To address these challenges, TM Forum members are leading an industry initiative to build the Open Digital Framework (ODF). ODF includes the target Open Digital Architecture (ODA); incorporating a modern, flexible integration fabric (Open APIs), together with the infrastructure for binary testing of conformance for interoperability and end-to-end management. ODF also provides tools to support migration from legacy systems to ODA’s modular, cloud native architecture with software components enabling IT and network capabilities over time. In short, ODF is a future-proof blueprint for service providers to deliver intelligent operations fit for the 5G and IoT era, leveraging Artificial Intelligence (AI).
The adoption of ODF enables a new style of a software market for CSPs as they evolve to become digital service providers (DSPs) – one where the procurement and assembly of interoperable solutions is easier and where these solutions are substantially cheaper to deploy, integrate and upgrade.

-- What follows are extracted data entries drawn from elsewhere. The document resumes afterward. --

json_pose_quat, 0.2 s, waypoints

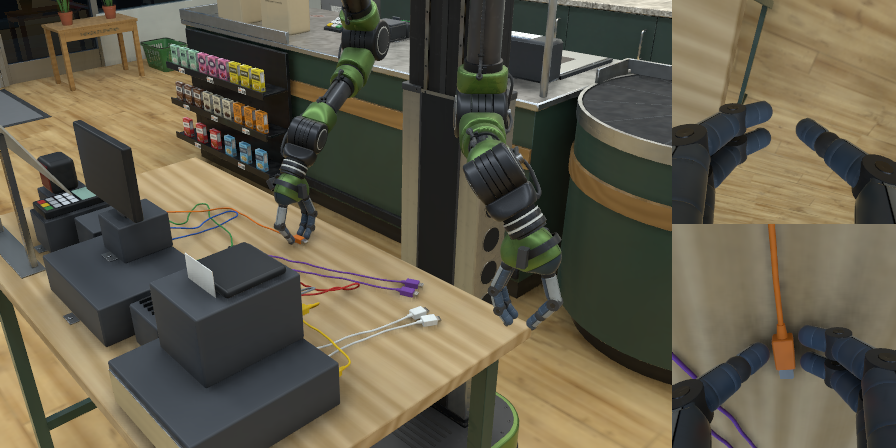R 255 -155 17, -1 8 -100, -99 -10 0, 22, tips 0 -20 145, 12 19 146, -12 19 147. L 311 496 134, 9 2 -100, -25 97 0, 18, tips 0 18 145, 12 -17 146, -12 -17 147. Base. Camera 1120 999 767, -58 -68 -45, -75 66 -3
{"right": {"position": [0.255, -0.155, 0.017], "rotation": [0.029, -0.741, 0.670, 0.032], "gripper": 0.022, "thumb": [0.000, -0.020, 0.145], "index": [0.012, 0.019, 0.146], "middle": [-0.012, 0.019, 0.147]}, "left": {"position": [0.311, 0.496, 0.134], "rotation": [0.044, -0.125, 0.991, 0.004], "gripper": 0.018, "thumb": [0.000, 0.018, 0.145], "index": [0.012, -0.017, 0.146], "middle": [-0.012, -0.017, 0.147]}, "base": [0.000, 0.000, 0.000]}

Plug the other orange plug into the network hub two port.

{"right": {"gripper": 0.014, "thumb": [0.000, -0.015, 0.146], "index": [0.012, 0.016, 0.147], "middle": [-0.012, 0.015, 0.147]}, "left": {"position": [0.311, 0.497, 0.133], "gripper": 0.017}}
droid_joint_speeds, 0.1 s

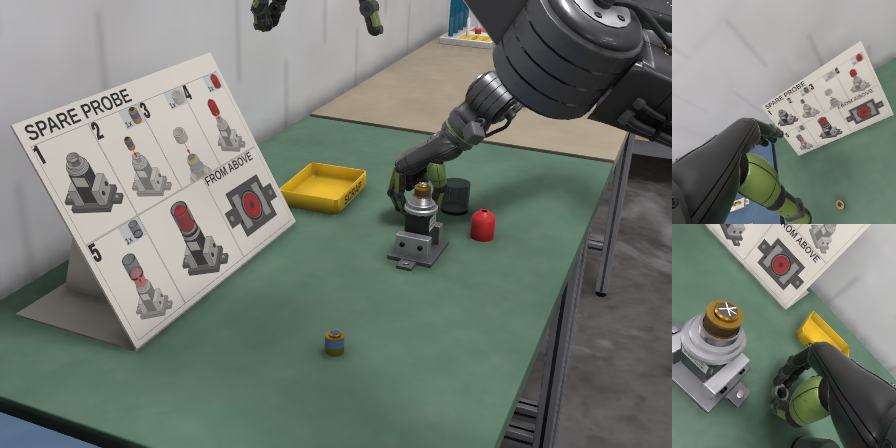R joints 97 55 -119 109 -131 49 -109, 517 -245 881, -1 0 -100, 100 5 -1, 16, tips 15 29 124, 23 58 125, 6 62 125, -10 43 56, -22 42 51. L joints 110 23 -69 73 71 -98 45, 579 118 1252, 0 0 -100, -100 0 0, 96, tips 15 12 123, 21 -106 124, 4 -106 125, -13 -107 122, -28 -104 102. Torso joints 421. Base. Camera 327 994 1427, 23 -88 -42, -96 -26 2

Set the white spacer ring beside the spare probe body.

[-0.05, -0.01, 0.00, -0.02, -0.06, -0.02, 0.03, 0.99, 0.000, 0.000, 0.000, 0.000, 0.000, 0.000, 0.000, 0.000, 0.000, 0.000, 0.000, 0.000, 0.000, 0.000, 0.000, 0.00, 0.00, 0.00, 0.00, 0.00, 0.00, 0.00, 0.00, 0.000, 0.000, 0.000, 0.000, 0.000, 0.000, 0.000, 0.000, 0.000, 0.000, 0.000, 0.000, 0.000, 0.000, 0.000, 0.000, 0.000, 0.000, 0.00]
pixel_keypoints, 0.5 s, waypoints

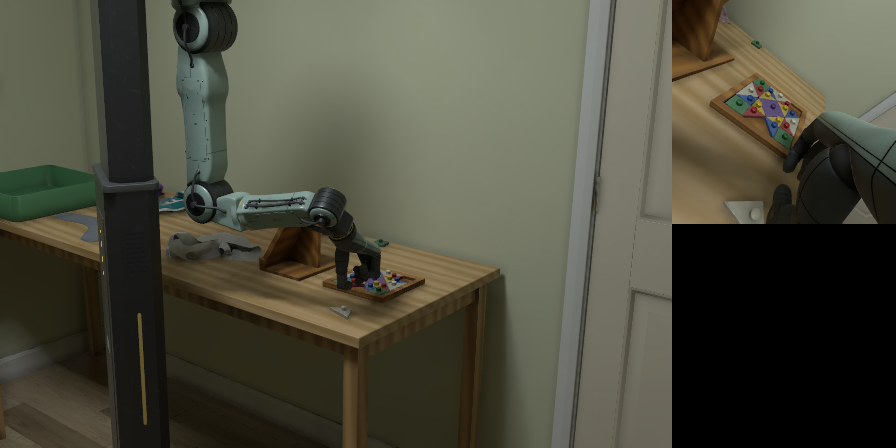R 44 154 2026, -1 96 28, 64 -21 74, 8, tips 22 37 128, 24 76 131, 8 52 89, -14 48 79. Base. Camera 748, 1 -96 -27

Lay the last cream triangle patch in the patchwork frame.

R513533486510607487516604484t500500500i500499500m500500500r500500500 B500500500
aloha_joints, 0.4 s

Made up of industry standard, self-describing components, they will enable systems designers to discover solutions that can be used to accelerate innovation in a “try and buy, fail fast and cheap” approach.
Open Digital Framework marks a significant change for the DSP software market, simplifying the solutions and removing the need for large-scale customization and integration. Service providers will prioritize investment in software and technology that differentiates their business, not in the customization and integration of non-differentiating solutions. This creates opportunities for new market entrants and established vendors to unlock value-added partnerships.
Collaboration across the industry will be vital to this effort. Service providers will drive the demand for these new, flexible solutions, while software vendors and solution providers will bring their essential expertise. Only through collaboration can the industry attain the required knowledge and agree the required standards and common code assets such as APIs. Working closely with the relevant standards bodies, TM Forum is the platform to drive rapid innovation in these developments and will play a critical role in igniting the market.
The foundations are now in place – now is the time to scale.